Consequently I cannot agree with the submission on behalf of the defendant

that the plaintiffs' particulars of claim assume an obligation on the part of the plaintiffs


-9­

which cannot be found in the agreement itself or, to put it differently, that the

particulars of claim is formulated in such a way that it contradicts, or is irreconcilable

with, the agreement which was annexed thereto.
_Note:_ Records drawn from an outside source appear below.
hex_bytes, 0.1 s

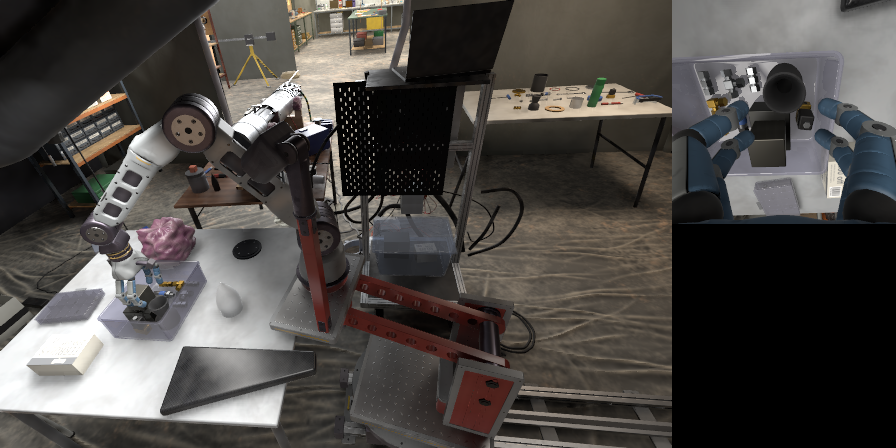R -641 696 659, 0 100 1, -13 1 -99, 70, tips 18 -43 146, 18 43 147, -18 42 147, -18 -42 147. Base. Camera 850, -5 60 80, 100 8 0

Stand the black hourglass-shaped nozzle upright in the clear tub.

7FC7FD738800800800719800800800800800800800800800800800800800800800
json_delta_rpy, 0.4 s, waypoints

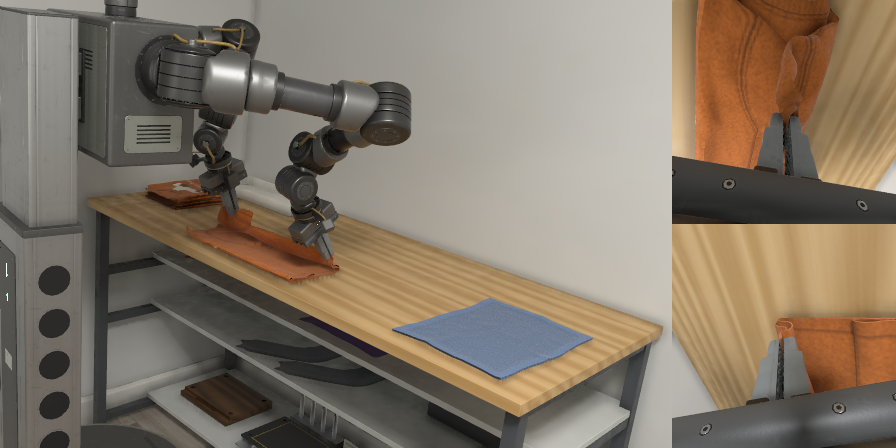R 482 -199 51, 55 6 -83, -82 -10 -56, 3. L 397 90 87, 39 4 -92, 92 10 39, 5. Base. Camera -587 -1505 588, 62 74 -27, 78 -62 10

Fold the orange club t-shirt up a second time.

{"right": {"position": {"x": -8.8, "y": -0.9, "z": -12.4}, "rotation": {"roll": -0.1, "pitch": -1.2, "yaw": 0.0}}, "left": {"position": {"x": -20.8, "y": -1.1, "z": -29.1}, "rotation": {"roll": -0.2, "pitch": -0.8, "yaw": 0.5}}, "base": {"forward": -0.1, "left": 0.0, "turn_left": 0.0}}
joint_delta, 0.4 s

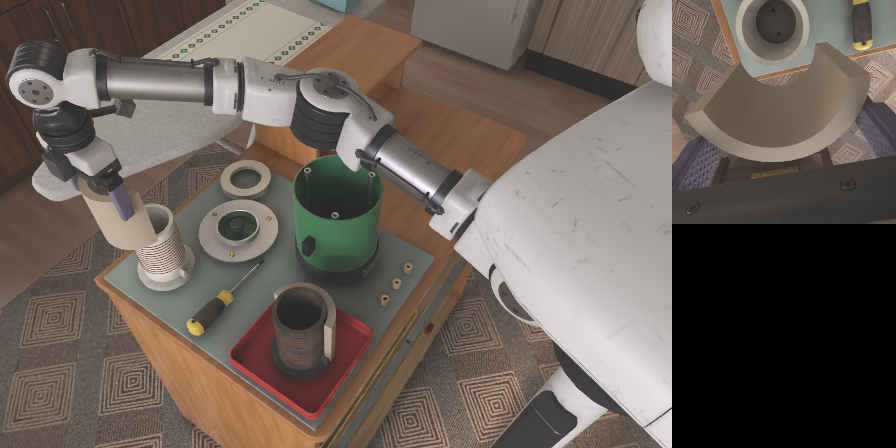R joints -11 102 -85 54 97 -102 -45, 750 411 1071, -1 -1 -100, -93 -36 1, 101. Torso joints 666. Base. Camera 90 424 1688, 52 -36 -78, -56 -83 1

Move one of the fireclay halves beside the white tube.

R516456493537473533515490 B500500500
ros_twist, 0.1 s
[22] The question whether such a term, (tacit or implied), which prohibits the

defendant from financing subscribers itself, should be read into the written agreement,

or not, can only be answered by interpreting the agreement as a whole. It is trite that

the interpretation of a contract for such a purpose would entail a consideration of

background circumstances and, in some instances, of surrounding circumstances.

[23]

Consequently, a proper interpretation of the agreement between the parties

in casu, would only be possible after a consideration of the evidence to be presented

at the trial. For this reason an exception is not the manner in which this particular

dispute between the parties should be decided. As pointed out above, an exception

is generally not the appropriate procedure to settle questions of interpretation. This

is so, also as pointed out above, because in cases of doubt, or in cases where the

existence or otherwise of implied or tacit terms have to be decided, evidence relating

to the background and/or surrounding circumstances may be permissible to assist

with the interpretation of the agreement.

[24]

Having regard to the contents of the agreement and the particulars of claim I

am furthermore satisfied that, having regard to the test on exception, the trial court

could reasonably imply the term alleged by the plaintiffs namely that the defendant

was prohibited from financing subscribers itself.


\.

-10­

[25]

For all these reasons I am of the view that the exception to paragraph 8.2 of

the particulars of claim should not succeed. There can, in any event, be no prejudice

to the defendant if these allegations remain in the particulars of claim. The

allegations are neither vague, nor is the defendant embarrassed in its ability to plead

to the allegations.

[26]

Lastly I may mention the argument on behalf of the defendant in respect of a

prospective subscriber who requires financing but who does not want to be financed

by the first plaintiff. It was submitted that the parties could never have intended that

such a person should be compelled to be financed by the first plaintiff. Accordingly,

so it was submitted, the implied or tacit term proposed by the plaintiffs is irreconcilable

with the agreement as a whole. I do not agree with this submission. On the face of

the contract as it stands, nothing appears to stand in the way of such a person

obtaining finance from any other institution. Furthermore, and depending on the

evidence, a court might very well find that the intention of the parties was never to

prevent such "outside" financing but that it was contrary to spirit of the agreement and

the intention of the parties to allow the defendant to offer such financing itself and that

an implied or tacit term should therefore be read into the agreement to prevent the

defendant from undermining the whole purpose of the agreement by financing

subscribers itself. Consequently I am of the view that it cannot be excluded, as a

reasonable probability, that a trial court might on the evidence find that a tacit or

implied term in that regard can and should be read into the agreement.

[27] The further grounds of exception which relate more particularly to the

paragraphs in the particulars of claim dealing with the calculation of the damages


-11­

allegedly suffered by the plaintiffs, fall to be rejected for the same reasons.

[28] In the result the following order is made:

1.

The defendant's exception is dismissed with costs.